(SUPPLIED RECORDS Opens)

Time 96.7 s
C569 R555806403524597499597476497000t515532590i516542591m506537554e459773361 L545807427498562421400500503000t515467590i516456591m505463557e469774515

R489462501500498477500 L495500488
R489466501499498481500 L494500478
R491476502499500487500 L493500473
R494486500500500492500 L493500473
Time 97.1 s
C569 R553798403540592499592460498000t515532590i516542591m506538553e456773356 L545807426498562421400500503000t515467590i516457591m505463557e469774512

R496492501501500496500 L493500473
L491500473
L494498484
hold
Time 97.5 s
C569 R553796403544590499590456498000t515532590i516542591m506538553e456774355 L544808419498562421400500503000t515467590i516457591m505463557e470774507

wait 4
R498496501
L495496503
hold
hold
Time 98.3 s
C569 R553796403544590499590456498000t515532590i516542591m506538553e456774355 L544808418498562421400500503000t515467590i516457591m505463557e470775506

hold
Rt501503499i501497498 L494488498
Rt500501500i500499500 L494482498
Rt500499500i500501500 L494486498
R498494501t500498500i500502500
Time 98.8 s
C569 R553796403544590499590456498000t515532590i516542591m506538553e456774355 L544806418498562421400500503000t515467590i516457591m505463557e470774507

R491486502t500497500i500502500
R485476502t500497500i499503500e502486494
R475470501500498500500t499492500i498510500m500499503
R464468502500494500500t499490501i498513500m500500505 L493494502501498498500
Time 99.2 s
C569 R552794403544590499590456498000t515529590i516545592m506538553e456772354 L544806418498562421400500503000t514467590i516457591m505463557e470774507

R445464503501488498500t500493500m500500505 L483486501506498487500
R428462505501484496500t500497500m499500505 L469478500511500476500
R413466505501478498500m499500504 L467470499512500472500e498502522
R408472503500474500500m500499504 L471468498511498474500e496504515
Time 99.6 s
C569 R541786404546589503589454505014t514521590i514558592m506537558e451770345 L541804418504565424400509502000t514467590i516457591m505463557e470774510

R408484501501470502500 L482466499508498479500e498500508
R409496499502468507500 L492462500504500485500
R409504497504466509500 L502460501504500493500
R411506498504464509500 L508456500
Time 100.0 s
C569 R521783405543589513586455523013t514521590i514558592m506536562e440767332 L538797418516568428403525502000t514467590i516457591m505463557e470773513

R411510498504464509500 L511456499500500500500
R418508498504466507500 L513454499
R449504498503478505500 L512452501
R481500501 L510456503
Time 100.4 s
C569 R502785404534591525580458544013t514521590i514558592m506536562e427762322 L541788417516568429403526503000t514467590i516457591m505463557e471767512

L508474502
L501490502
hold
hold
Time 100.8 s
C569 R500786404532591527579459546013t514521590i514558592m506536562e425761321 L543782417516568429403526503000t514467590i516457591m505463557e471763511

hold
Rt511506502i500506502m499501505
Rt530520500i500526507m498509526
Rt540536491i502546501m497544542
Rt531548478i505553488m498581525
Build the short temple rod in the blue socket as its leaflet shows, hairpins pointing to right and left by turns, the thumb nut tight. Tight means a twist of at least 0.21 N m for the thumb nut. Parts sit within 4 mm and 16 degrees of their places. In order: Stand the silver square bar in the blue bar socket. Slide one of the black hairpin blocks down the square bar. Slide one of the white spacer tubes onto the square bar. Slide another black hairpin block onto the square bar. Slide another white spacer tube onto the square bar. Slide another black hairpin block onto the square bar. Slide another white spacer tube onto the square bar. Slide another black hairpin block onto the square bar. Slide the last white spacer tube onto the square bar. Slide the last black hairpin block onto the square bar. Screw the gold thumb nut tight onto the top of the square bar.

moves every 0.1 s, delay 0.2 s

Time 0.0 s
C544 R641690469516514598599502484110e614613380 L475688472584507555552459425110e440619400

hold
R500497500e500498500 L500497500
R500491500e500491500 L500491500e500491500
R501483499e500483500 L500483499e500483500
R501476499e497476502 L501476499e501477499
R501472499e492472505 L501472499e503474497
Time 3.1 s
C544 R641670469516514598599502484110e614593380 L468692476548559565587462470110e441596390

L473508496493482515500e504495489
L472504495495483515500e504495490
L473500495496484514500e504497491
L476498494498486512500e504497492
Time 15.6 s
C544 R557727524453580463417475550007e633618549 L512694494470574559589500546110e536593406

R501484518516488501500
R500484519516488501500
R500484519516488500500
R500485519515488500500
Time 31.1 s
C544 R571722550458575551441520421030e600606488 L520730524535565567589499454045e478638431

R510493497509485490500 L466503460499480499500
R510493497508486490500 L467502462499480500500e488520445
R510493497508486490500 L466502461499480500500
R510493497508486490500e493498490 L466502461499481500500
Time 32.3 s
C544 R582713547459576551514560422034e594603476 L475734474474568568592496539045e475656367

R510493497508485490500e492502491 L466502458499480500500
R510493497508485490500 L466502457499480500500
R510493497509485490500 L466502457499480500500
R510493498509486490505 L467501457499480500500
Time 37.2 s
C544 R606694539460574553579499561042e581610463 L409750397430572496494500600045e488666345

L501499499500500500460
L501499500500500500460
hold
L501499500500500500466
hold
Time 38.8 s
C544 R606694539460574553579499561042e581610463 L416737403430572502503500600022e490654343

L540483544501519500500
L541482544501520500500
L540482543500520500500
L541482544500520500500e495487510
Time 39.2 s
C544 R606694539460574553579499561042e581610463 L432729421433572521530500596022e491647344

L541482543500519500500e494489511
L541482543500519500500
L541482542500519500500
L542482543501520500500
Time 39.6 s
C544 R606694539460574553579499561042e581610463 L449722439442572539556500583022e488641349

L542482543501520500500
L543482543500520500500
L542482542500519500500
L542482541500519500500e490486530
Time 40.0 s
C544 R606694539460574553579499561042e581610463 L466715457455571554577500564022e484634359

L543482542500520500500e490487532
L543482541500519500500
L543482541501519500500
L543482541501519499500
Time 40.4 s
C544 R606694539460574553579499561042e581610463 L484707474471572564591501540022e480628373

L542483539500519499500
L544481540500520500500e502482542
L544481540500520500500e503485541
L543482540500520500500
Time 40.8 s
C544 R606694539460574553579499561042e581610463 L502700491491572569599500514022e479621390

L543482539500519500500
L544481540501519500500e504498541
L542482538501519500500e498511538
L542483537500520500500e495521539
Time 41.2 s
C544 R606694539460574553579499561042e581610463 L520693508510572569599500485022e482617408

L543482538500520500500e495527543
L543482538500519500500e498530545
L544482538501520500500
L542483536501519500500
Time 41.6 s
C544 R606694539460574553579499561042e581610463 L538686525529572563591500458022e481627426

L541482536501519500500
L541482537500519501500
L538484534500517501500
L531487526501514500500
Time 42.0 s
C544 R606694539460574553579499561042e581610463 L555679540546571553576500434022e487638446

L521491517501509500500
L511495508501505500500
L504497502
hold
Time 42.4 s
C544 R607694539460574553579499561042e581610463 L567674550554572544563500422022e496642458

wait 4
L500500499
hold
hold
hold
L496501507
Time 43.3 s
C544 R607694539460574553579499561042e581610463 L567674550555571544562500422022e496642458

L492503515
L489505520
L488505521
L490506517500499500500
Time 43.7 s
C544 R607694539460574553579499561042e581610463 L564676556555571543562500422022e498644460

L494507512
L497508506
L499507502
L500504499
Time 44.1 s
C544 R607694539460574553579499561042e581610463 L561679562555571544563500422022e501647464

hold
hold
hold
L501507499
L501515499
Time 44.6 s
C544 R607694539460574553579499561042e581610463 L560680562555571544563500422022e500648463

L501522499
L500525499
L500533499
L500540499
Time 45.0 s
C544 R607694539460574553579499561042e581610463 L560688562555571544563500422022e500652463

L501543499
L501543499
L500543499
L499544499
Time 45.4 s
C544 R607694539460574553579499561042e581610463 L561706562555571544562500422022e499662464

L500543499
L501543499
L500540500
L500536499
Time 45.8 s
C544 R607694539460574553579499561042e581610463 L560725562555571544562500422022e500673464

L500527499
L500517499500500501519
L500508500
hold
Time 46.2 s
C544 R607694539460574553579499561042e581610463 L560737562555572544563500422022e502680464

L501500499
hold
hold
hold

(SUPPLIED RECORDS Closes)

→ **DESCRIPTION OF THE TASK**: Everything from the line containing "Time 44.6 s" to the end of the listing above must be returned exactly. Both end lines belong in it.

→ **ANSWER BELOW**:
Time 44.6 s
C544 R607694539460574553579499561042e581610463 L560680562555571544563500422022e500648463

L501522499
L500525499
L500533499
L500540499
Time 45.0 s
C544 R607694539460574553579499561042e581610463 L560688562555571544563500422022e500652463

L501543499
L501543499
L500543499
L499544499
Time 45.4 s
C544 R607694539460574553579499561042e581610463 L561706562555571544562500422022e499662464

L500543499
L501543499
L500540500
L500536499
Time 45.8 s
C544 R607694539460574553579499561042e581610463 L560725562555571544562500422022e500673464

L500527499
L500517499500500501519
L500508500
hold
Time 46.2 s
C544 R607694539460574553579499561042e581610463 L560737562555572544563500422022e502680464

L501500499
hold
hold
hold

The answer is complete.